Oke, masih tampan. Mengikat separuh rambutnya dengan karet gelang, Juna membiarkan anak rambut di bawah kuncirannya menjuntai. Setelah membubuhkan lipbalm dan sedikit pelembap agar wajahnya tidak kusam, laki laki itu meraih jas hitam yang hanya dipadukan singlet putih. Jangan tanyakan apakah Juna mengenakan stelan resmi atau tidak, nyatanya ia hanya memakai boxer pendek. Duduk di depan PC, bersiap menyalakannya beberapa detik kemudian ada email masuk melampirkan link resmi dari sekolah untuk masuk aplikasi tatap muka.
Terhubung, tapi anehnya pengguna dari aplikasi itu dibatasi, hanya lima orang.
Juna mengernyit, jari jemari yang menggenggam mouse di sebelah kanan pun aktif mengklik beberapa tombol untuk menemukan jawaban dari kebingungannya. Sial, tidak berguna. Layarnya tiba tiba eror. Juna berdecak kesal, menghempas asal mousenya seiring menyandarkan punggung di kursi.

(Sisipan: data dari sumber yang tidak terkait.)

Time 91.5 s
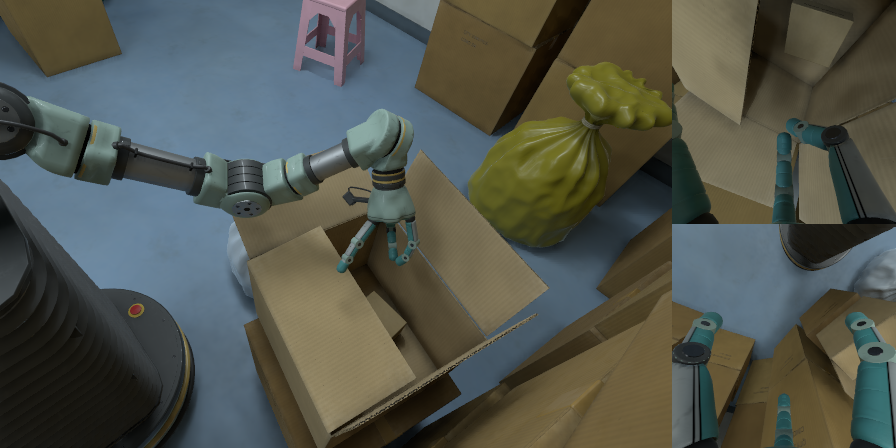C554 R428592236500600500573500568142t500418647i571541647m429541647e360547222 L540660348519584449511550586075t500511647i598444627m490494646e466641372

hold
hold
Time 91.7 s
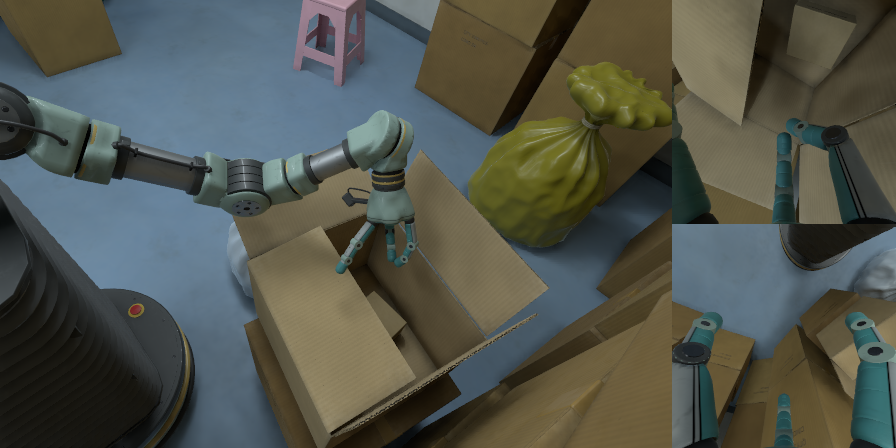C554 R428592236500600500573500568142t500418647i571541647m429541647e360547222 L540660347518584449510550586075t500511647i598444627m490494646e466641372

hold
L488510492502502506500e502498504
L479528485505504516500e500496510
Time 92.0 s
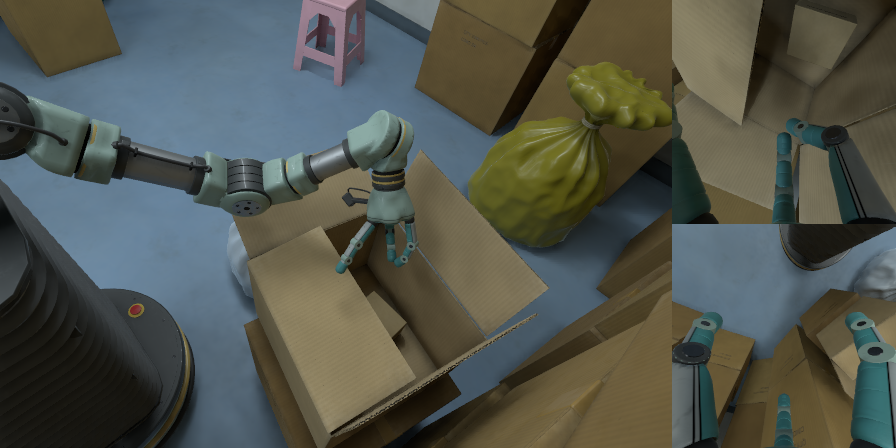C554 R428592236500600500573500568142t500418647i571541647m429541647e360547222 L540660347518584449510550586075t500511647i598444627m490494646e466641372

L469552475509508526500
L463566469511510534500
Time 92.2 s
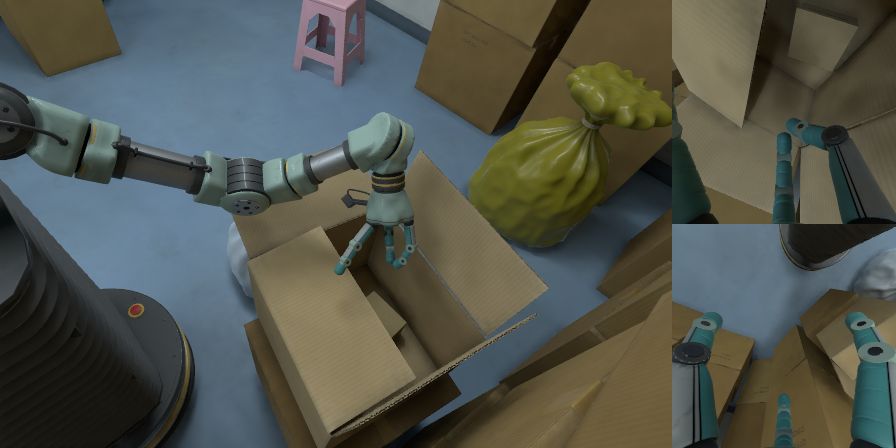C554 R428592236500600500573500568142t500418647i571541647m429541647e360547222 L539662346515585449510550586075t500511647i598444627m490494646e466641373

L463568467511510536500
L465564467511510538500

"Sekarang apalagi?" gumam Juna lelah memijat pelipis yang banjir keringat dingin. "Tik ... tik ... tik ... tik ...." Menelan ludah usai mendengar suara aneh dari komputernya, kini takut menggerayangi saat layar itu bergerak random menampakan keempat sahabatnya yang juga dilanda kebingungan.

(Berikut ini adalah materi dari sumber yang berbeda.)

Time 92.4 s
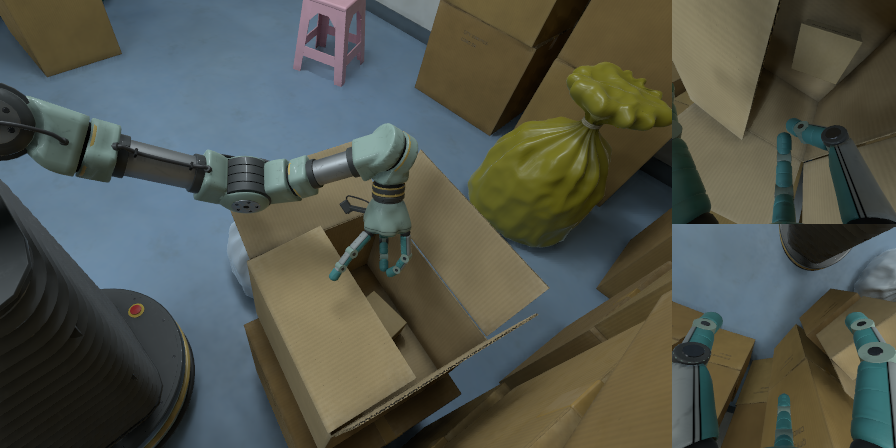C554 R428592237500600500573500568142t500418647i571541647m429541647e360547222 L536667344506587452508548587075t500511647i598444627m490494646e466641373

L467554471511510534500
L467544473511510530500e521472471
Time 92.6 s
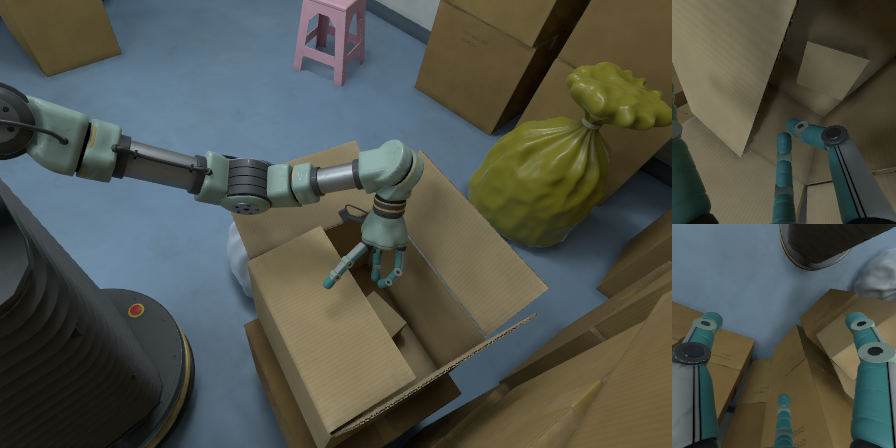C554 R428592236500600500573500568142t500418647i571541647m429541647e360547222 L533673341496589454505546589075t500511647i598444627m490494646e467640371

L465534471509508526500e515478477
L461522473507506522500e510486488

"Hey, apa kalian baik baik saja?" tanya Juna mencondongkan separuh badannya sambil berteriak pada Suna, Haru, Taera dan Bami.
Bak diredam, mereka sibuk meracau dengan mulut terbuka. "Sial, sebenarnya apa yang terjadi?" Tidak peduli konsekuensi, Juna meraih ponsel di nakas, berlari ke balkon sambil mengetikan sesuatu kepada sahabatnya. "Kalian keluarlah sekarang! Temui aku!"